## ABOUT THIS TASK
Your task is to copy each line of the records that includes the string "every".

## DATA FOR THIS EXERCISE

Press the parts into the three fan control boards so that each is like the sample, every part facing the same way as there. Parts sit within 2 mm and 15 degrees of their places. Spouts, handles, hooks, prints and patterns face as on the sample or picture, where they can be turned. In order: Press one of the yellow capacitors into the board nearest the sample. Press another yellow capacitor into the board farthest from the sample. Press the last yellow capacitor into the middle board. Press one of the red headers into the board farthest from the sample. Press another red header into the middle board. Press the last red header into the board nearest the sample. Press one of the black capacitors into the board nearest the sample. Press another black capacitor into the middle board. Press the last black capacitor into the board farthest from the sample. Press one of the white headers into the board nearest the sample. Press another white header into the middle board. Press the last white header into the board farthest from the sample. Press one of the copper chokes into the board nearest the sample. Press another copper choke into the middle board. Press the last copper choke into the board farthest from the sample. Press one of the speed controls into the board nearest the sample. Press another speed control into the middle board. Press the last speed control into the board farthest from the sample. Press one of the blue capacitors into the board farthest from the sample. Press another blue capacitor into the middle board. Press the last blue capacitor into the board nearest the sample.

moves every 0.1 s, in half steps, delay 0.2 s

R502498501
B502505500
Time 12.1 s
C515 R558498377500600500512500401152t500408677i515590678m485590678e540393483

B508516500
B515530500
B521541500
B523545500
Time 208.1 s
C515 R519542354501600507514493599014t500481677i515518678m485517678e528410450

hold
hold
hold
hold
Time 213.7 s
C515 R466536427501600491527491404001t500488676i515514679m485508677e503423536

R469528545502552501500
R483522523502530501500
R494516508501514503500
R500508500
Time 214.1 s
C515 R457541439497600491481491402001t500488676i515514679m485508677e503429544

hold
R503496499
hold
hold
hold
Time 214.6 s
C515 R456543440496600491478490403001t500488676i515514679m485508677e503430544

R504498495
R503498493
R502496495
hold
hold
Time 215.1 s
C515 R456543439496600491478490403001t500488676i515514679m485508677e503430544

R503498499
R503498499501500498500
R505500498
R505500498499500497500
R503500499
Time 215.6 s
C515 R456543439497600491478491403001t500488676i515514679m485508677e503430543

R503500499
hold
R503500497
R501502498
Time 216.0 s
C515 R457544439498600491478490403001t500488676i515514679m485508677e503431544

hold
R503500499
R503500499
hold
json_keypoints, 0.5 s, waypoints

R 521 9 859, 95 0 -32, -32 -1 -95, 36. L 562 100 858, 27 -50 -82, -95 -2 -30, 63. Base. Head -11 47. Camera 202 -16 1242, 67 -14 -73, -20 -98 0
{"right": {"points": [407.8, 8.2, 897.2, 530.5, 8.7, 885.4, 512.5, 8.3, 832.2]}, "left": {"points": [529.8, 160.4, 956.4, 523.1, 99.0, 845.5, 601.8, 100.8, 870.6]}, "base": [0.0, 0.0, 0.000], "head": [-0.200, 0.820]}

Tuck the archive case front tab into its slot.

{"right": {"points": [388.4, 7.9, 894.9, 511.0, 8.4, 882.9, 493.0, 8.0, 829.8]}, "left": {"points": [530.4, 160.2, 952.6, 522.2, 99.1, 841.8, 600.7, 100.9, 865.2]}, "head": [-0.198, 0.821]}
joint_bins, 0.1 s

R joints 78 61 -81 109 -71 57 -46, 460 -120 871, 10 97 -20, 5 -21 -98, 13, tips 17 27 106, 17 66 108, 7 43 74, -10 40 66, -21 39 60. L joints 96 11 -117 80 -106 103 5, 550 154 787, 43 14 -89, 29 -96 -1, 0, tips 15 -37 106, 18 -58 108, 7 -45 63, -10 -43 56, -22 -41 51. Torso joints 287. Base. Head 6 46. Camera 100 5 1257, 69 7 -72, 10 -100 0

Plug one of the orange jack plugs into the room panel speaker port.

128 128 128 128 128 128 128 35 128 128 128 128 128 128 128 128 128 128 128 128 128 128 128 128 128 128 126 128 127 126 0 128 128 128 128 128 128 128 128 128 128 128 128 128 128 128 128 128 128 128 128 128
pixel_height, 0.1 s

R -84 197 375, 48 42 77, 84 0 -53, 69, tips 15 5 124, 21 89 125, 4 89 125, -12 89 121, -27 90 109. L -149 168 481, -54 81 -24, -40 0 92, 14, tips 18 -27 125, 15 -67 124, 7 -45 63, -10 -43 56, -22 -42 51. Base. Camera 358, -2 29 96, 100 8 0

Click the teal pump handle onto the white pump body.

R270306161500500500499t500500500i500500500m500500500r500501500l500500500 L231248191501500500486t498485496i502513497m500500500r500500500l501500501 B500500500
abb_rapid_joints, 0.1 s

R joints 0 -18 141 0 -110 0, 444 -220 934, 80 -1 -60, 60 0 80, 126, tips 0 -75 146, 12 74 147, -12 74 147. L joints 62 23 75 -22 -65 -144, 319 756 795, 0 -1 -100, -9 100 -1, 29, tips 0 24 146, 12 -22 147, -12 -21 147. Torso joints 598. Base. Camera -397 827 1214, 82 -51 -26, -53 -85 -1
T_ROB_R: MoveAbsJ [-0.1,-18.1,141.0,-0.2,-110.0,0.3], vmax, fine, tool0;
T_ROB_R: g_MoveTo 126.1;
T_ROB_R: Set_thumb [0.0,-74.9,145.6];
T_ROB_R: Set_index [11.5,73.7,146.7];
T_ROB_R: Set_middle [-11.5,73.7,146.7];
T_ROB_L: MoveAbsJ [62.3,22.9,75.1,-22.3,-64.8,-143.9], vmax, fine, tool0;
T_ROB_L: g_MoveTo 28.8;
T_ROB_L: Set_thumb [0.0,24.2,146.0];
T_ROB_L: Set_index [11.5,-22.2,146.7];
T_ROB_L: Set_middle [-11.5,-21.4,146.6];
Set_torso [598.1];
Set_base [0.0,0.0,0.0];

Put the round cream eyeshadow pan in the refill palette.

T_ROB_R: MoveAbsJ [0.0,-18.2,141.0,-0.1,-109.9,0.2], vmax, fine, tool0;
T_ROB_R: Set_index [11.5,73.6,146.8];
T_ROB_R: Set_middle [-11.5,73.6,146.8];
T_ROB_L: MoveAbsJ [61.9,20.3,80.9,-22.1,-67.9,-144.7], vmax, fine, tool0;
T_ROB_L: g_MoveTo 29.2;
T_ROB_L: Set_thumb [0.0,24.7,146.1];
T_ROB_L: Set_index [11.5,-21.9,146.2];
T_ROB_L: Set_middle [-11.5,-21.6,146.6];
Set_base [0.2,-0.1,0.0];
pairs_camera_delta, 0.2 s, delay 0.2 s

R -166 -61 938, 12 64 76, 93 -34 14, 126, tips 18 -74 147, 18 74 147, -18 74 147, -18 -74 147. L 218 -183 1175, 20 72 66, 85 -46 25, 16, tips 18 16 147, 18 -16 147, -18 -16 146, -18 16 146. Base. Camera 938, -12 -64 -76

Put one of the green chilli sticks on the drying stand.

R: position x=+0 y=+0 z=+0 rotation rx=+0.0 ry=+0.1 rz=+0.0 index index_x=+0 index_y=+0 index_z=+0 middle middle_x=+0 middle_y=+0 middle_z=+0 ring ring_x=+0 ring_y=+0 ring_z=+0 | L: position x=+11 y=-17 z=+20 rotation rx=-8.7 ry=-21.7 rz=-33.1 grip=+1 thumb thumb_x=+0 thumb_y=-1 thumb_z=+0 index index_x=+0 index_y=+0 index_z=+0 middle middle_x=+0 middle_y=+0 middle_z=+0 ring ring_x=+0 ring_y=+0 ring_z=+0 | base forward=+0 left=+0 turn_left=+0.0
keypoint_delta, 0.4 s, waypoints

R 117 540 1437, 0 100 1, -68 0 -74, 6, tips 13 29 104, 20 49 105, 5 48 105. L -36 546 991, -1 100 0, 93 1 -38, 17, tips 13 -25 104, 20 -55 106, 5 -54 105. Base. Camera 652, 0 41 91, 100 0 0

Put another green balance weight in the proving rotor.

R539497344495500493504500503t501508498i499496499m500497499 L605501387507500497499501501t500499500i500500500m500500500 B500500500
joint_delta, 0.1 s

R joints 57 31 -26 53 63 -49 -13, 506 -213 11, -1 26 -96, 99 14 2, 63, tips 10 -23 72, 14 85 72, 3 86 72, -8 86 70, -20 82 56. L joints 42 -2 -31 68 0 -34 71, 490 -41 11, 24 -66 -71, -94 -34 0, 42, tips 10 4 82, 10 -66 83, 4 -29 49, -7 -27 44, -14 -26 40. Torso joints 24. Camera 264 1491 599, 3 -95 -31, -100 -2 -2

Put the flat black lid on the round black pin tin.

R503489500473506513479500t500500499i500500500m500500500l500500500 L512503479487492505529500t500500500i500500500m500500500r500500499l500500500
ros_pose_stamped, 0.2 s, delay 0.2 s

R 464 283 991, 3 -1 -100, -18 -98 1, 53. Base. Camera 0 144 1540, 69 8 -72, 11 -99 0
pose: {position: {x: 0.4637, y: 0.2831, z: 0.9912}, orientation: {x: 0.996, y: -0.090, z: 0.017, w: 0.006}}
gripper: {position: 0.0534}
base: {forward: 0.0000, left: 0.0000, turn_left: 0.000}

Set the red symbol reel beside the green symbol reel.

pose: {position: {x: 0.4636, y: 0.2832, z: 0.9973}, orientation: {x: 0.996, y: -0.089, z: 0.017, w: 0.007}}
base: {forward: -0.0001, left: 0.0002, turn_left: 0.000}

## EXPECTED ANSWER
Press the parts into the three fan control boards so that each is like the sample, every part facing the same way as there. Parts sit within 2 mm and 15 degrees of their places. Spouts, handles, hooks, prints and patterns face as on the sample or picture, where they can be turned. In order: Press one of the yellow capacitors into the board nearest the sample. Press another yellow capacitor into the board farthest from the sample. Press the last yellow capacitor into the middle board. Press one of the red headers into the board farthest from the sample. Press another red header into the middle board. Press the last red header into the board nearest the sample. Press one of the black capacitors into the board nearest the sample. Press another black capacitor into the middle board. Press the last black capacitor into the board farthest from the sample. Press one of the white headers into the board nearest the sample. Press another white header into the middle board. Press the last white header into the board farthest from the sample. Press one of the copper chokes into the board nearest the sample. Press another copper choke into the middle board. Press the last copper choke into the board farthest from the sample. Press one of the speed controls into the board nearest the sample. Press another speed control into the middle board. Press the last speed control into the board farthest from the sample. Press one of the blue capacitors into the board farthest from the sample. Press another blue capacitor into the middle board. Press the last blue capacitor into the board nearest the sample.
moves every 0.1 s, in half steps, delay 0.2 s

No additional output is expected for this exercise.